Marc Ferguson escribió:
Hi,

I'm a linux noob and a spam assassin noob so please reply in simplified language. Thanks. I saw on the wiki a trick to use fake mx records in order to weed out spam (http://wiki.apache.org/spamassassin/OtherTricks). I'm using Evolution at home and on my laptop and I have the spamassassin plugin so I'm constantly clicking the "junk" icon. I have access to my shared web hosting account and I sure do get TONS of spam. I'm a bit confused as to how to implement it though. My web host uses WHM so my form looks something like this:

digitalalias.net <http://digitalalias.net> 14400 IN MX 0 digitalalias.net <http://digitalalias.net>

What is 14400, I'm guessing a port of some kind. Besides that the wiki suggests that my first fake mx record should be set at 10, then my real mx record at 20, and then another fake one at 30. Why is this since my current mx record is set to 0?

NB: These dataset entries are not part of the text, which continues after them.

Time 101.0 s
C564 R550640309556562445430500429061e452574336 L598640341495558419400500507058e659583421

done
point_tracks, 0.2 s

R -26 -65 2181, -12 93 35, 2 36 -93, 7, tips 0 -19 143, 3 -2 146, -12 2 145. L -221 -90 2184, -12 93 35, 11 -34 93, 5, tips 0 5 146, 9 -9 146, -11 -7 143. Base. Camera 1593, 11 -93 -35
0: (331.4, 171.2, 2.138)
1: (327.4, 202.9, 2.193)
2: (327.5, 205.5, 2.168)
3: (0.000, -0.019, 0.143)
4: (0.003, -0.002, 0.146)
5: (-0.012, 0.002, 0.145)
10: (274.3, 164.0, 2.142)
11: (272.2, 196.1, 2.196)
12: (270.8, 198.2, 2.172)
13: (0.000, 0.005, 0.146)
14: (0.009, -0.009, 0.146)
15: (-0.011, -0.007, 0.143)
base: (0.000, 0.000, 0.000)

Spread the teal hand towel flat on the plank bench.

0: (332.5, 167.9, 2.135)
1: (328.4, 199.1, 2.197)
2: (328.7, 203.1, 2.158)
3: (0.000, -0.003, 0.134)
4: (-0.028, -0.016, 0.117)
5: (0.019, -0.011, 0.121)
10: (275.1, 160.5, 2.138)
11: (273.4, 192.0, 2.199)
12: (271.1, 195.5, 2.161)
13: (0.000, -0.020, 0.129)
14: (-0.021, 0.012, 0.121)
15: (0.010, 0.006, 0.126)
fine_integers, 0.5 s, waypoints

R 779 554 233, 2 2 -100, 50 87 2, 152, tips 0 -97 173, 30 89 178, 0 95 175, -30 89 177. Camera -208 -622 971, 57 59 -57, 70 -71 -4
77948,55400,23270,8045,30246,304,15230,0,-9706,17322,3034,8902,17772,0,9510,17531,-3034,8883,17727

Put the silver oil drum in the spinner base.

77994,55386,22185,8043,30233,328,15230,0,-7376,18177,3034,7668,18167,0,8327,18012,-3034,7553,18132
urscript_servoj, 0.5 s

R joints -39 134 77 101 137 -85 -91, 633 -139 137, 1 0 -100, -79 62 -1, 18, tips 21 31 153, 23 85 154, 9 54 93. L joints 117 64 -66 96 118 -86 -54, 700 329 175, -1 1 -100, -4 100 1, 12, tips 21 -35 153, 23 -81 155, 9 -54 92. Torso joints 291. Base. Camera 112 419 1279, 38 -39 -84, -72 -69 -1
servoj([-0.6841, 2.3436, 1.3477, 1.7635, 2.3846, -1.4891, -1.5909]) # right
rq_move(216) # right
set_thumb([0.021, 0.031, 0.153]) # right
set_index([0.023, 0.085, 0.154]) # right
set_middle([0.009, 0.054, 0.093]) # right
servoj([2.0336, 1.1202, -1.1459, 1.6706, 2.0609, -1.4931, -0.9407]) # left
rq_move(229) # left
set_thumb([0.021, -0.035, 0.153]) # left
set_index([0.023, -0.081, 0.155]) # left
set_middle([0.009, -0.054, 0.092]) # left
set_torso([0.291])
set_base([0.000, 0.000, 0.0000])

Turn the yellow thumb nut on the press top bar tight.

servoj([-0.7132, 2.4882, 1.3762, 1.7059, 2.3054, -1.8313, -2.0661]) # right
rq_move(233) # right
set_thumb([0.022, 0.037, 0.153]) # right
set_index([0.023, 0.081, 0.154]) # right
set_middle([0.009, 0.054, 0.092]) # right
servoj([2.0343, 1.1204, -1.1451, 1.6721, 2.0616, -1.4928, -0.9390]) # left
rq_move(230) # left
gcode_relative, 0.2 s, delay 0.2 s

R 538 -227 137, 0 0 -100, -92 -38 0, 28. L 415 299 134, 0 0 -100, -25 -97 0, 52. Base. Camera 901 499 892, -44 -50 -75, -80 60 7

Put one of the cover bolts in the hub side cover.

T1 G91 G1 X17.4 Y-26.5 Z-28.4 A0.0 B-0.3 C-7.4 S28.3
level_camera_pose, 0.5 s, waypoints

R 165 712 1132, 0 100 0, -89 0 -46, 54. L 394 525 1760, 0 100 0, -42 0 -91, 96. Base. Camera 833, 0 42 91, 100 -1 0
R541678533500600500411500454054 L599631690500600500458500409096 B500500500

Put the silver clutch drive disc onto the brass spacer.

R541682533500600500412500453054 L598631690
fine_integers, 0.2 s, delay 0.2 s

fake0.example.com <http://fake0.example.com> 10
realmx.example.com <http://realmx.example.com> 20
fake1.example.com <http://fake1.example.com> 30
Hey Marc.
That is a variation or extension of a technique known as "nolisting", which consists on making your primary MX record point to an IP which does not accept SMTP connections (i.e. a fake). In this case, the MX with the lowest priority is also a made a fake because spammers tend to target the lowest priority mail server directly (a spammer breaking the rules, imagine that!) to avoid the usually tighter security of the primary mail server.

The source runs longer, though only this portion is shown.